[RFC] /var versus /srv

Krzysztof Halasa khc at pm.waw.pl
Sat Sep 29 00:22:40 UTC 2007


Lamont Peterson <lamont at gurulabs.com> writes:

> Let's just go to an example.
>
> Bob runs IT for a large organization.  The systems that Bob deals with
> are firmly in the category of "Enterprise-Grade."
>
> Bob has 10,000 server to backup.

So anything non-SOHO means 10,000 servers and perhaps hundreds
of thousands people. Ok, let it be.

> Each of Bob's servers has an average of, say, 30GB of stuff (everything
> on the disk added up together).
>
> Of that average of 30GB/server, only 4GB is not data the server manipulate.
>  Or in other words, 4GB is OS, libraries, application code, etc. (of
> course, this number would be significantly higher for Bob's Windows
> server, but let's keep this scenario simple for now, shall we?).

IOW, 13.3% of your data is the OS.
How about a bit larger systems?
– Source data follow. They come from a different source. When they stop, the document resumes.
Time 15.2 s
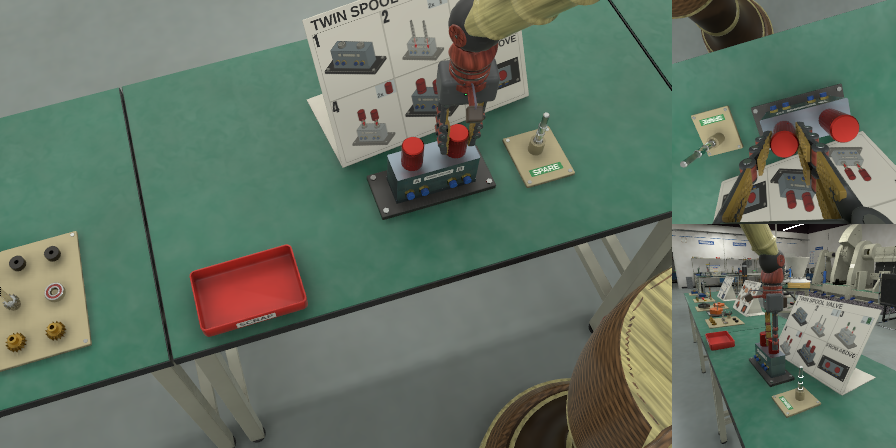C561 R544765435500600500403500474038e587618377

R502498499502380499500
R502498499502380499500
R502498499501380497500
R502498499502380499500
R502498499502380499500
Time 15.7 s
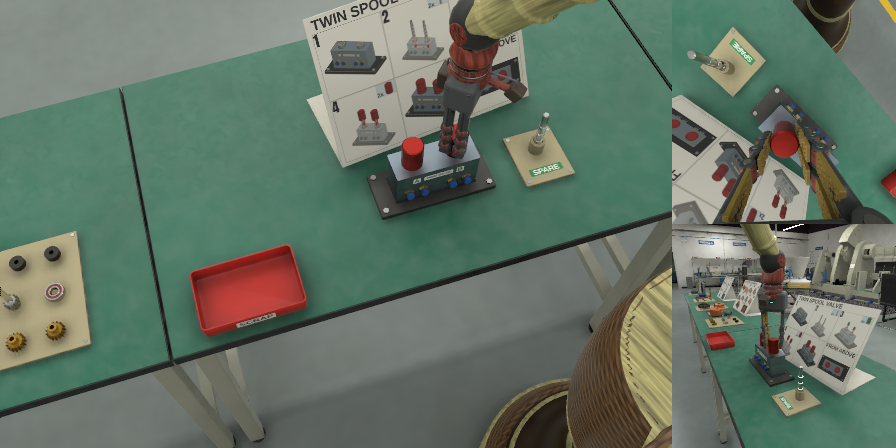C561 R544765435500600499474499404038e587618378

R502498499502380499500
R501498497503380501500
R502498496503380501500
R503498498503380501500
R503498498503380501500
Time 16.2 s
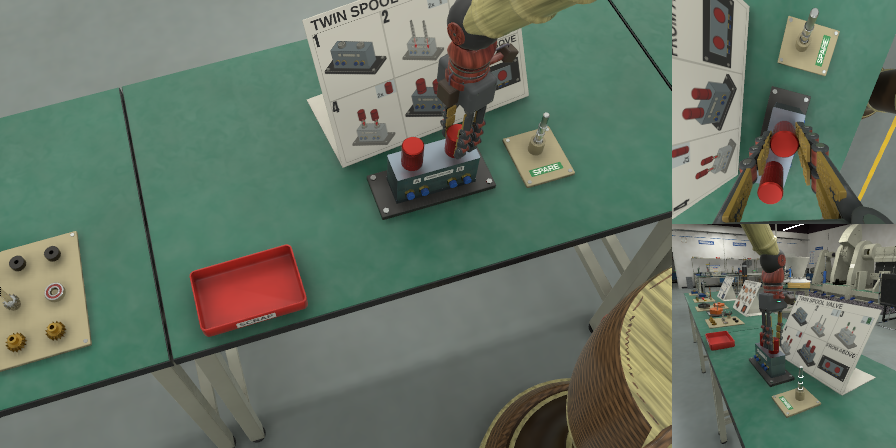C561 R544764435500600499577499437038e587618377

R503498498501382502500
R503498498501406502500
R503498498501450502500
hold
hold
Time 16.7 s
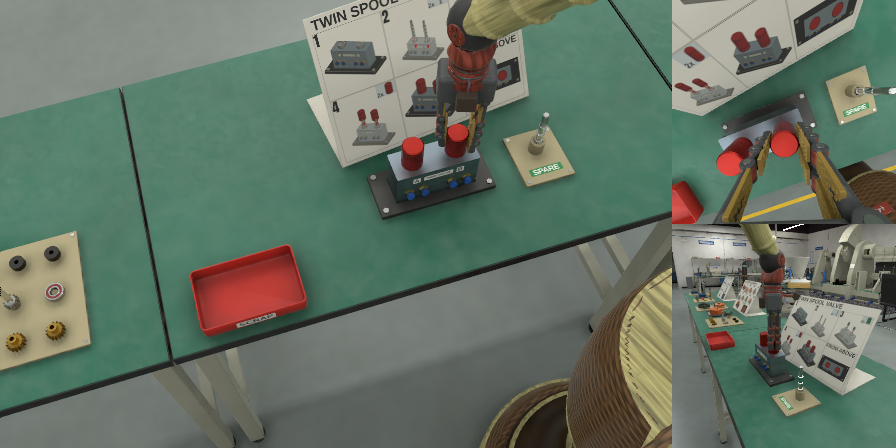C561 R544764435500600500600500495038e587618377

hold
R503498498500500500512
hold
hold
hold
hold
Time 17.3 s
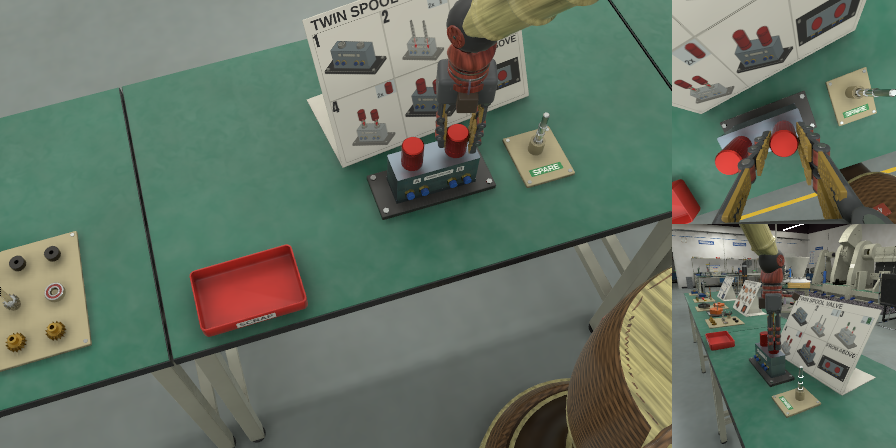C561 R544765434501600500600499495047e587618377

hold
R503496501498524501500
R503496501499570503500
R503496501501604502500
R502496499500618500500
Like the one I have here with
ca. 440 GB of data? 1% = the OS. It's still a small machine.

I don't know about MS Windows.

> So, 10,000 times 4GB of stuff that's either the same on all those servers
> or otherwise doesn't need to be backed up because Bob can reinstall it
> by other means.  Let's see that 40TB of data he'd be backing up if he
> followed your advice.

40 TB per 10,000 servers, with the whole backup size of 360 TB?
Seems fair, don't you think?
Assuming, of course, that you store all copies of identical files.

BTW: are those 10,000 servers identical (WRT to the set of RPMs)?
Why don't you use a master server and replicate?

>  Oh, and it would take *longer* to restore those systems.

Assuming you would reinstall your OS using kickstart in no time :-)
it would take just 13% longer. Or just <1% longer in another case.
Now I'm not exactly sure about this "no time kickstart". And, after
the install finishes, you do a "yum update", don't you?
What if the installation, for example, keeps crashing for some
reason till morning?

> He wasn't advocating that the quality of the backup wasn't important.
>  What I got from it was that he's merely saying that *state*
> information may no longer be valid by the time one needs to restore
> from backup.

Sure, but the fresh backup is still way better than a fresh install.

> I'm sorry, I must have missed the part of this thread where people
> were wanting to change things in order to break the system.

Do you think moving things out of /var won't break anything?